I am reading the first pages of the "Lessons of Functional Analysis" of Riesz and Nagy, because I learned that this book was the main source for Apostol chapter about the Lebesgue Integral, and I am trying to find a proof of the Fundamental Theorem of Calculus for Lebesgue Integrals worked out within this approach (not Measure Theory).

One of the first theorems of Riesz-Nagy's book states: "Every monotonic function f(x) posseses a finite derivative at every point x with the possible exception of the points x of a set of measure zero".

To proof this T they use this lemma:

"Let g(x) be a continuous function defined in the closed interval (a, b), and let E be the set of points x interior to this interval and such that there exists and e lying to the right of x with g(e) > g(x). Then the set E is either empty or an open set, i.e., it decomposes into a finite number or a denumerable infinity of open and disjoint intervals (a_k, b_k) (the underline is mine), and g(a_k) < g(b_k) for all these intervals".

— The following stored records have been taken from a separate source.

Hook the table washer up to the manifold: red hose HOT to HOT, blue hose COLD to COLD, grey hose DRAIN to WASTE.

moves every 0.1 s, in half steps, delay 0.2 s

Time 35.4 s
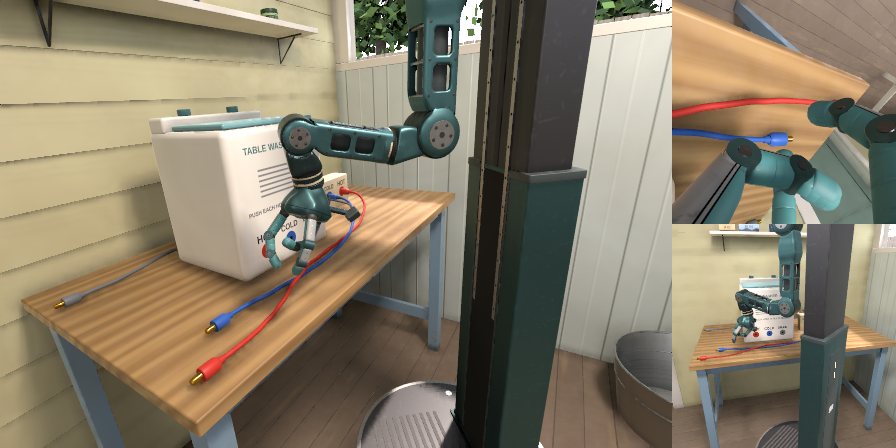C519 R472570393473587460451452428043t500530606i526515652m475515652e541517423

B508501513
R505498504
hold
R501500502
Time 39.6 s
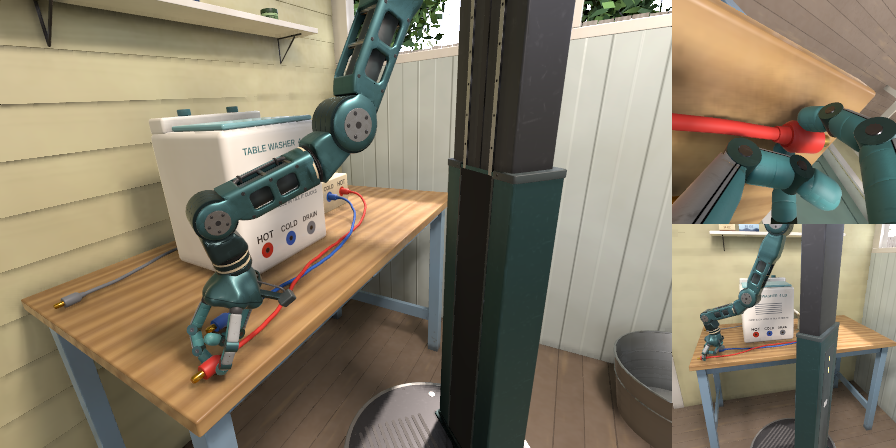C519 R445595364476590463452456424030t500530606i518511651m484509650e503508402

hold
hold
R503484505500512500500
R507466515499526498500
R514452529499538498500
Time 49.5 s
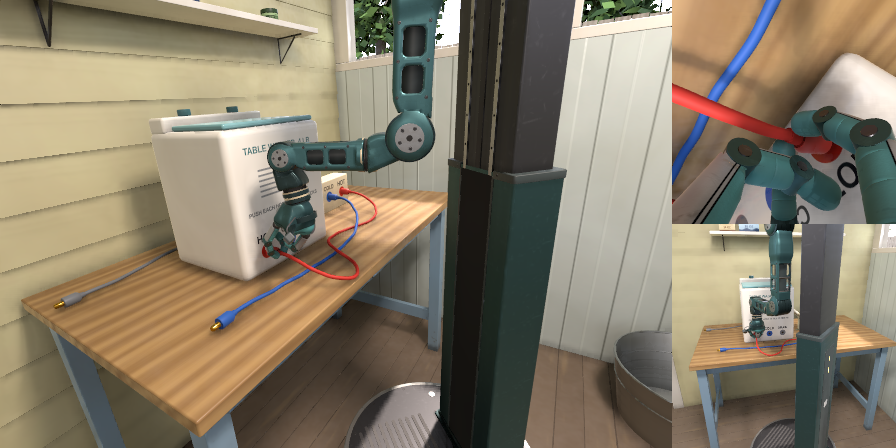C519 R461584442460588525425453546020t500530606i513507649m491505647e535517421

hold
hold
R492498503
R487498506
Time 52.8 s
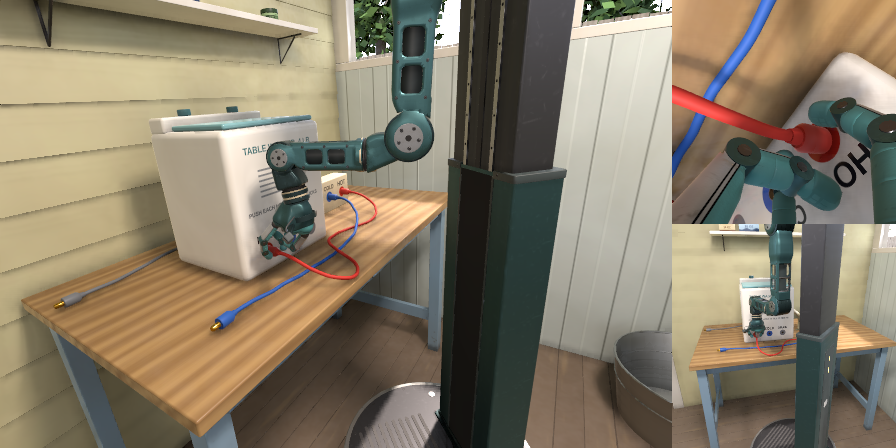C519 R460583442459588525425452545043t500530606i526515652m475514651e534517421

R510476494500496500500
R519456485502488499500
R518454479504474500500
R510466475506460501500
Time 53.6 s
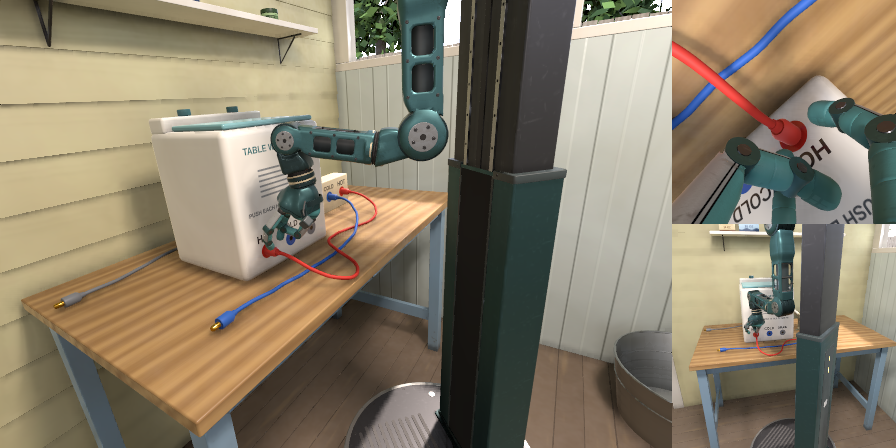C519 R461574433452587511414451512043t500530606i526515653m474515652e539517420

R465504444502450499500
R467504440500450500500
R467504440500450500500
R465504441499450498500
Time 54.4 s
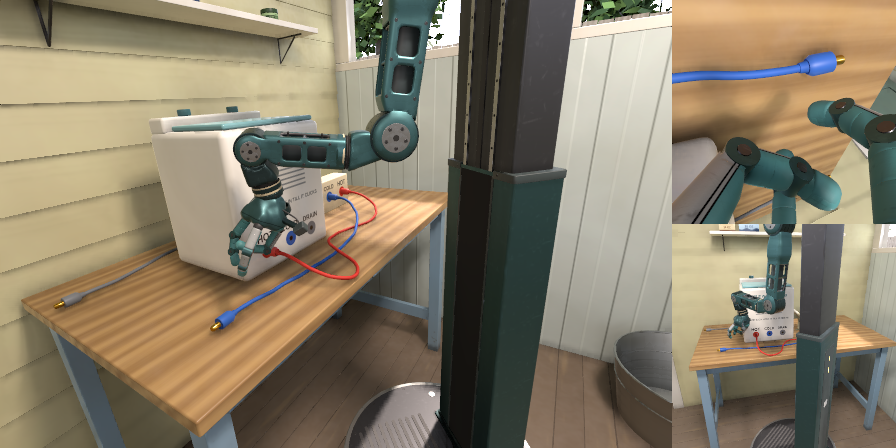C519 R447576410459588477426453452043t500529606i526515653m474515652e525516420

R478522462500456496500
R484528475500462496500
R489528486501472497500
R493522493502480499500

Well I suppose I can follow the lemma's proof on the book but in this
statement there is something I did not know. Why to be E an open set implies that it decomposes into a finite number or a denumerable infinity of open and disjoint intervals ?
Every open set in the Real line is the countable union of open intervals. You may argue component-wise. If the set is connected it must be an interval. Induct on the number of components. You will have a rational in each component, this gives you the countability.